A central element of the current study is a solid statistical analysis of collected data. Such an analysis is invaluable to analyse a large and complicated dataset as the present one. Traditional methods like canonical correlation and regression analysis were the chosen methods. This choice was based upon the nature of the data. For instance, we considered a classification to be less interesting, as the classes Season, Landuse and Climate were already present, and the main interest was in identifying the relations between the variables in those classes.

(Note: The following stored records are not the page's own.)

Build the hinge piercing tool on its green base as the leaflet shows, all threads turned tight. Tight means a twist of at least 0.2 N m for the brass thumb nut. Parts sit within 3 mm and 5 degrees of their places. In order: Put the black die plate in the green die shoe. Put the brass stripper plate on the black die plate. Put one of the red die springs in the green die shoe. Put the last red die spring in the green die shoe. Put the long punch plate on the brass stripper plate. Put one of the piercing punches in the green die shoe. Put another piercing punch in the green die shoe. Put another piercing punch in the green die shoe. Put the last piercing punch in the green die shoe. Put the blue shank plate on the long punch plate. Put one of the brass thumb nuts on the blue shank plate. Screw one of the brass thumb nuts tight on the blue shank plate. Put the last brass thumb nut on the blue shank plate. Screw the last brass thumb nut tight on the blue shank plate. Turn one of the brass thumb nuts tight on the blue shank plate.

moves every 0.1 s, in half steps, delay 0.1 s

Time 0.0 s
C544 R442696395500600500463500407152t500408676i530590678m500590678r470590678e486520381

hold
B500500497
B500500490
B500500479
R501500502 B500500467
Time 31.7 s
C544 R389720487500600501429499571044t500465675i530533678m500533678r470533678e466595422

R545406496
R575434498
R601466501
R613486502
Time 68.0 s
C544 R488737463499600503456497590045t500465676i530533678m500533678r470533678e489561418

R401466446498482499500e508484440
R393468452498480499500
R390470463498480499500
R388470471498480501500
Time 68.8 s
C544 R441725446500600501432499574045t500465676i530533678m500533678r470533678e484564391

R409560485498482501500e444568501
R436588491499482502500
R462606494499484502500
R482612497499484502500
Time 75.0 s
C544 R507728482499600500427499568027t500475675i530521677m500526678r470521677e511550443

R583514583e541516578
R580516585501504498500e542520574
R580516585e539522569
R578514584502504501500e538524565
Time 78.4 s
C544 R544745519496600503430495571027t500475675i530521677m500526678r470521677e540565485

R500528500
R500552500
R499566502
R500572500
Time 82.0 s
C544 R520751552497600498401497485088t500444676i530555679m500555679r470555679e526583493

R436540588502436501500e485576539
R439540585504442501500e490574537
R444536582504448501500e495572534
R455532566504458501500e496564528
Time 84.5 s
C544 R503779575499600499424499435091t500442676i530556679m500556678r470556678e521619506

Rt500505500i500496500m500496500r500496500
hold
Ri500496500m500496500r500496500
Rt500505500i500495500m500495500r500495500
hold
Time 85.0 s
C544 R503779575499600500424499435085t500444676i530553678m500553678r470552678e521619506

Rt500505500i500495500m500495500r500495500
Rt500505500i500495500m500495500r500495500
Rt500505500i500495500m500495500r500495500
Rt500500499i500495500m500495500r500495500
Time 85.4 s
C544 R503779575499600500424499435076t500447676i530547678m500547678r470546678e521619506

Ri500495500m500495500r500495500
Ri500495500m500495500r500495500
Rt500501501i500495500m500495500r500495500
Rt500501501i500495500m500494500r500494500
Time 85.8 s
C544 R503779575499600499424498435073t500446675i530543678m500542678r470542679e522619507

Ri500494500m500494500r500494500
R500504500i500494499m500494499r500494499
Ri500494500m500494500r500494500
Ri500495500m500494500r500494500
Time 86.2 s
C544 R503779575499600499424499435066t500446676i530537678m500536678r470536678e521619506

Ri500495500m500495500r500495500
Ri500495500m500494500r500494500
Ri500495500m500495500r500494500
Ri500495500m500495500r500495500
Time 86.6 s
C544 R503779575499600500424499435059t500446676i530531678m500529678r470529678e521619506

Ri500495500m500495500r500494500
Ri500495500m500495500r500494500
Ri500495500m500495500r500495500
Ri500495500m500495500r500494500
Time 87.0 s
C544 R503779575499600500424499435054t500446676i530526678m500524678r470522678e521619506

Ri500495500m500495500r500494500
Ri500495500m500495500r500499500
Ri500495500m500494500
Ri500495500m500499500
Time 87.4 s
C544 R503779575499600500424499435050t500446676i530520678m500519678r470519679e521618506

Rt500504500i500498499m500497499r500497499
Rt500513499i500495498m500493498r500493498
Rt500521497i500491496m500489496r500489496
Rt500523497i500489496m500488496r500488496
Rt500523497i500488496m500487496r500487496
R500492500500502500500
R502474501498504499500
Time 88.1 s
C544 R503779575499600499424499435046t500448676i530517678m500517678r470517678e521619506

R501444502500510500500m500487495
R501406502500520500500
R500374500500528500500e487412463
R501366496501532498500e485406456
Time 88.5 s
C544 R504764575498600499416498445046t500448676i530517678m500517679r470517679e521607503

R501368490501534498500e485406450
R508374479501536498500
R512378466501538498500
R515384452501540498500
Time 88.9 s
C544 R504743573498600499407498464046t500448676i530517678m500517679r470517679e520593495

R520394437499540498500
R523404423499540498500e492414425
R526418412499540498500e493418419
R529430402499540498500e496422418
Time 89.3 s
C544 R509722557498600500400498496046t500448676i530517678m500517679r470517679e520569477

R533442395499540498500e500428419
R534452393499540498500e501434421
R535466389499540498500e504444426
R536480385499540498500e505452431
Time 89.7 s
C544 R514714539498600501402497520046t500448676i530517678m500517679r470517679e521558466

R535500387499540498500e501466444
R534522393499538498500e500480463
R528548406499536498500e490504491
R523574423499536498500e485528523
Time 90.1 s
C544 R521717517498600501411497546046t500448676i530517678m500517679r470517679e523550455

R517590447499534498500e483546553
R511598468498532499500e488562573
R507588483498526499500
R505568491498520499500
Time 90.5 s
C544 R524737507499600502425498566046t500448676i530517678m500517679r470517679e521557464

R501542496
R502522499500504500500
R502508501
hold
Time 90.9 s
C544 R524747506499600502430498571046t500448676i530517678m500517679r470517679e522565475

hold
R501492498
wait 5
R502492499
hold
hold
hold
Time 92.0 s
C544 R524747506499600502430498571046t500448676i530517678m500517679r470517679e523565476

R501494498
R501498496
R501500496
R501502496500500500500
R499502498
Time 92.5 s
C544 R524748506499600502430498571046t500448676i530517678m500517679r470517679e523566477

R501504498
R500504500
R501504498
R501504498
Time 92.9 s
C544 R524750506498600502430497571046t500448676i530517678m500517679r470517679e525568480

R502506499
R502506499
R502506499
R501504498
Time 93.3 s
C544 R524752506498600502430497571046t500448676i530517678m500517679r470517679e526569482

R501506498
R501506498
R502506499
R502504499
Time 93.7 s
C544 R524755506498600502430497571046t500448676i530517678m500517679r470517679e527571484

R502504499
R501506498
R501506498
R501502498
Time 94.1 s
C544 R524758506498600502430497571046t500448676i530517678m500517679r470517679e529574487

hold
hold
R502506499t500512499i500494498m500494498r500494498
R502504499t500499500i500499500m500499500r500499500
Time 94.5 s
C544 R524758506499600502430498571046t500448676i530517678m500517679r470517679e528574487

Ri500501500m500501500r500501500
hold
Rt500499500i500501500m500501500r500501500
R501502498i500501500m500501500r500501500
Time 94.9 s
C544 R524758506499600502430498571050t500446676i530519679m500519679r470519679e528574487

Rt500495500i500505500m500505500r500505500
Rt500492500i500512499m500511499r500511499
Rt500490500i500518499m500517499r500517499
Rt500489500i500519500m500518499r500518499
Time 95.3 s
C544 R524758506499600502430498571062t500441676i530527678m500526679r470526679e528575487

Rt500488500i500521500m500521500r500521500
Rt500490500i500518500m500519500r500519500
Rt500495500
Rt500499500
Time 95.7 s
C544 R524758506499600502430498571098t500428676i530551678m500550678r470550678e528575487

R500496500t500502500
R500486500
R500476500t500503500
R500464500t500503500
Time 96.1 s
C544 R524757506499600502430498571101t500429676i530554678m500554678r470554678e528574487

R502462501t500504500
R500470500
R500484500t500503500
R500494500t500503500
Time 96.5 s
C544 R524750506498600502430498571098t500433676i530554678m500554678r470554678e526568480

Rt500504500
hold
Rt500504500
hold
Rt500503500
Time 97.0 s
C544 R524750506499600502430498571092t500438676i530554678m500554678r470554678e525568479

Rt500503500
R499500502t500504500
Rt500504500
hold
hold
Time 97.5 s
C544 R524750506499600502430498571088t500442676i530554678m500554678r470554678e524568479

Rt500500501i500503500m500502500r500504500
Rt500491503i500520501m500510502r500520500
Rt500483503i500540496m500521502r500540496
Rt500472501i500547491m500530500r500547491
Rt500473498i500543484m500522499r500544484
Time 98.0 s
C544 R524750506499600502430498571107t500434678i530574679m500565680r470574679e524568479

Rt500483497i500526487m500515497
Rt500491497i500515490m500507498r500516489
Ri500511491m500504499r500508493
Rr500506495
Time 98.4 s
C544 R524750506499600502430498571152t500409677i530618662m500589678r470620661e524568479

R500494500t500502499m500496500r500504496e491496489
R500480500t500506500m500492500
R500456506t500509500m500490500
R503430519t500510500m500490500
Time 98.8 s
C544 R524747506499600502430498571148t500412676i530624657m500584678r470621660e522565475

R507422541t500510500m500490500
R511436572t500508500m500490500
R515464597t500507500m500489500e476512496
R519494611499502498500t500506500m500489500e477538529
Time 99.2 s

Soil moisture was found as one of the main triggers that affects microbial abundance and activity rate19,47,48,49,50,51 as obtained here. The contribution of soil moisture at the sampling time in understanding the soil health status supports our suggestion that the preferred sampling period is the autumn in comparison to spring season. Wardle and Parkinson in their classical study52 elucidated the strong correlation between soil moisture and soil microbial biomass and substrate utilization. Soil moisture, depending upon unpredictable input variable such as rainfall increase spatial variability and dissimilarity between the different agro-ecosystems according to the crop management, increase in spring relation between MB and CLPP. The autumn season in Mediterranean regions brings the abiogenic stimulants—in natural as well in the agro-management fields to similar status at the end of harvesting and before the field preparation for the new seedling—growing season. The autumn measurements of microbiota activity represent the effect of land-use per-se by its variability, rather than the spring season which is strongly affected by a wide range of anthropogenic-multivariate effects. The present study elucidates large differences in microbial biomass, CO2 evolution and substrate utilization among dry and moist seasons, and the importance of choosing the Autumn season for measurements, when moisture content is low and microbial community is limited by soil health properties we are interested in quantifying.

Conclusions

From the results of this study, we conclude that soil moisture drives the different processes and hence serves as a proxy for biological soils' indicators. Both the canonical correlation analysis and the subsequent regression analysis indicate strong relations of Soil Moisture with Community Level Physiological Profile (CLPP) alone in Autumn, and with CLPP, Microbial Biomass (MB), and the Shannon-Weaver index (H') in Spring. Soil moisture significantly affects CLPP in both seasons. As no other variables are selected as explanatory variables, it makes CLPP a sensitive soil biological indicator to in Regions with Mediterranean climate. A further analysis is required to strengthen the explanation, where attention should be given to more variables, more locations or conditions that are further controlled. Because we took into consideration the Autumn season as the soil moisture dry period and compared with the lower stress in Spring period, however, our work shows the concept of soil health to be of prime importance for a better understanding of soil behaviour.